Three thousand politicians and managers kick off their annual meeting in the Swiss resort of Davos on Tuesday, discussing solutions to global challenges despite the absence of some of the world's key leaders.
Brazil's new far-right President Jair Bolsonaro will hold the first keynote speech of the four-day World Economic Forum annual meeting in the snowy mountains in the afternoon.
It is Bolsonaro's first international appearance since he was sworn in as president at the start of January. Although the controversial populist leader has already announced a plan to privatize infrastructure, it is still unclear whether he will really opt for ultra-liberal economic policies.
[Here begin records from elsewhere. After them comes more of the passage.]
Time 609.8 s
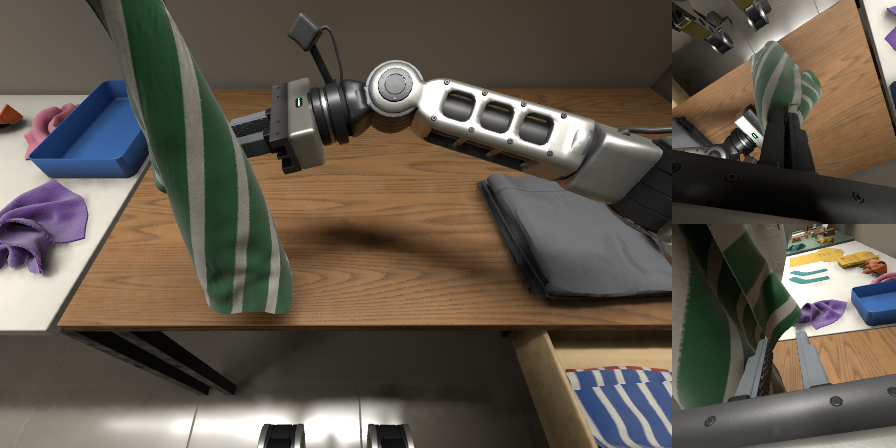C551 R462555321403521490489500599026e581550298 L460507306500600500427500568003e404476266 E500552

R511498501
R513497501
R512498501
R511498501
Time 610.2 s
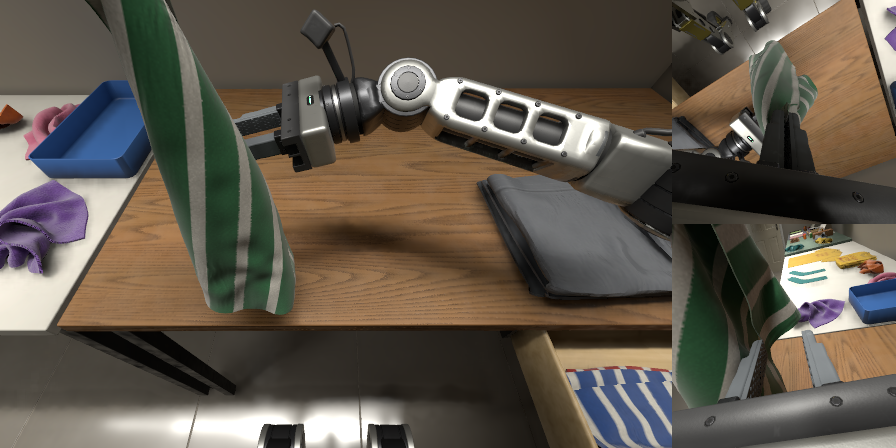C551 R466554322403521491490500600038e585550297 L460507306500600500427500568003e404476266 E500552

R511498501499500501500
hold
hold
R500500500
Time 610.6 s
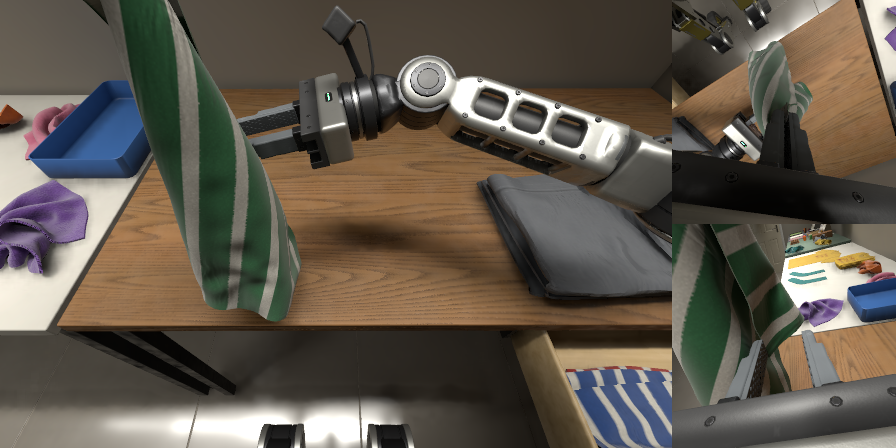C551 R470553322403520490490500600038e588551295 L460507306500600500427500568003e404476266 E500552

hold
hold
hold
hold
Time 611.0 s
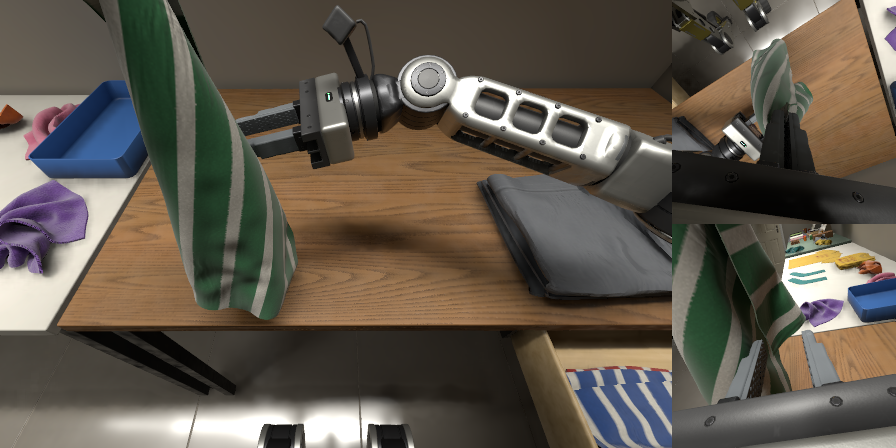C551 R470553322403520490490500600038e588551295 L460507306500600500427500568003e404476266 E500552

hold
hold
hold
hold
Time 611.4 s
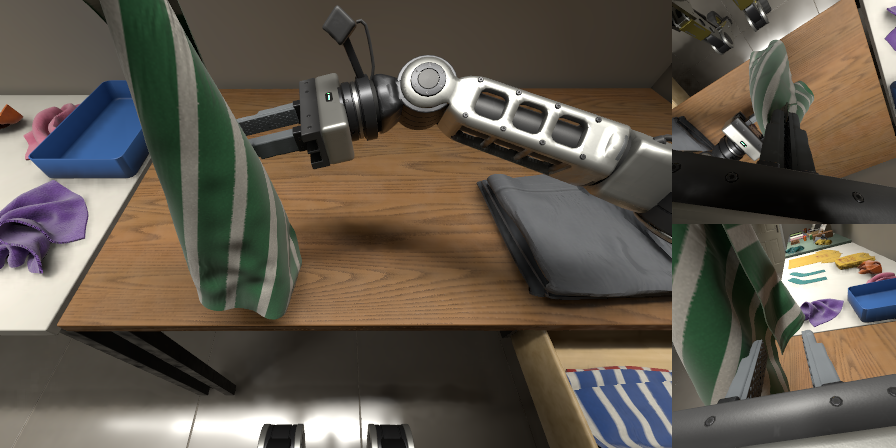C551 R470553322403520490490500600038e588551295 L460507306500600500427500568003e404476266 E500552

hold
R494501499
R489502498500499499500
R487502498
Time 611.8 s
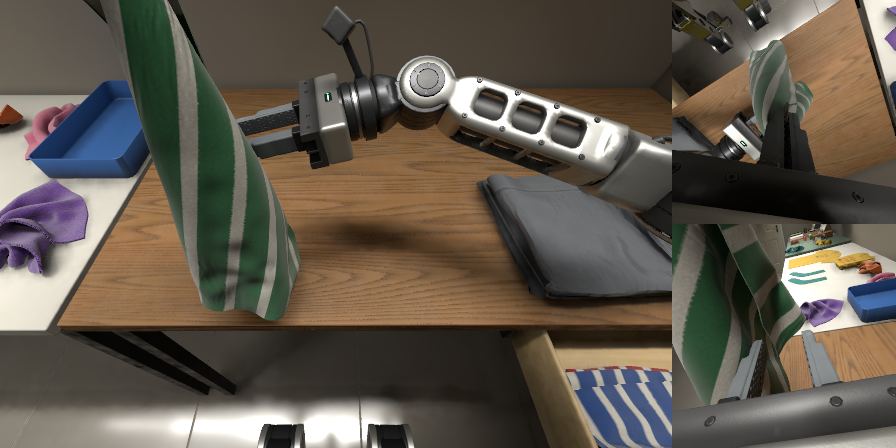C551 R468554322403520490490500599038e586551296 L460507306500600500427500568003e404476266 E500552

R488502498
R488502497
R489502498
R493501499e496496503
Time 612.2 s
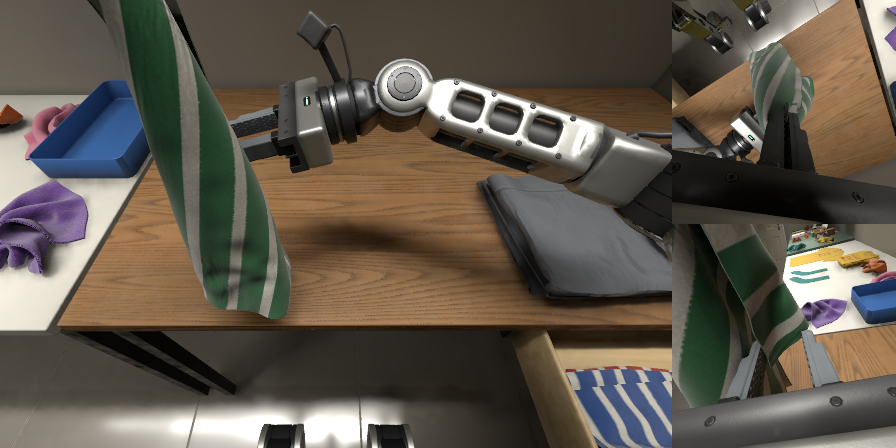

The Brazilian president takes the forum's keynote slot from U.S. President Donald Trump, who canceled his attendance to deal address a weekslong partial government shutdown.
British Prime Minister Theresa May, French President Emmanuel Macron and Zimbabwean President Emmerson Mnangagwa are also forgoing Davos this year, opting instead to address political crises at home.
Their absences are likely to place the focus on attendees such as German Chancellor Angela Merkel, Japanese Prime Minister Shinzo Abe or U.N. Secretary-General Antonio Guterres.
"This year Davos is defined by those who do not attend," IHS Markit chief economist Nariman Behravesh told AFP.
Davos may be reverting to its roots as a purely business forum, "which is not necessarily a bad thing," he said.
Slowing global economic growth, populism, political tensions, trade wars and Britain's unclear path out of the European Union are among the main worries of the world's leaders, according to surveys and forecast published ahead of the Davos meeting.
This year's official theme is "Globalization 4.0" - a vision of an interconnected world that tackles the economic inequality that goes along with globalized trade and production.
But while the gathering high in the Swiss Alps is dedicated to networking and schmoozing, the International Monetary Fund started the week with a downbeat downgrade of its forecasts for global growth.
The IMF notably cited a U.S.-China trade war, and Brexit clouds surrounding Britain's divorce from the European Union.
But while growth is slowing, aid charity Oxfam warned the Davos elite that inequality around the world most certainly is not.
The wealth of the world's 26 richest people is now equivalent to that of the poorest half of humanity, Oxfam said, warning that such an imbalance was stoking popular anger and undermining democracies around the world.
Three of those billionaires are attending Davos -- Microsoft co-founder Bill Gates, China's richest man Jack Ma and Indian tycoon Mukesh Ambani.
The WEF week features an eclectic lineup of discussions devoted to issues such as mindful parenting in the digital age, chronic loneliness, and harnessing artificial intelligence without destroying jobs.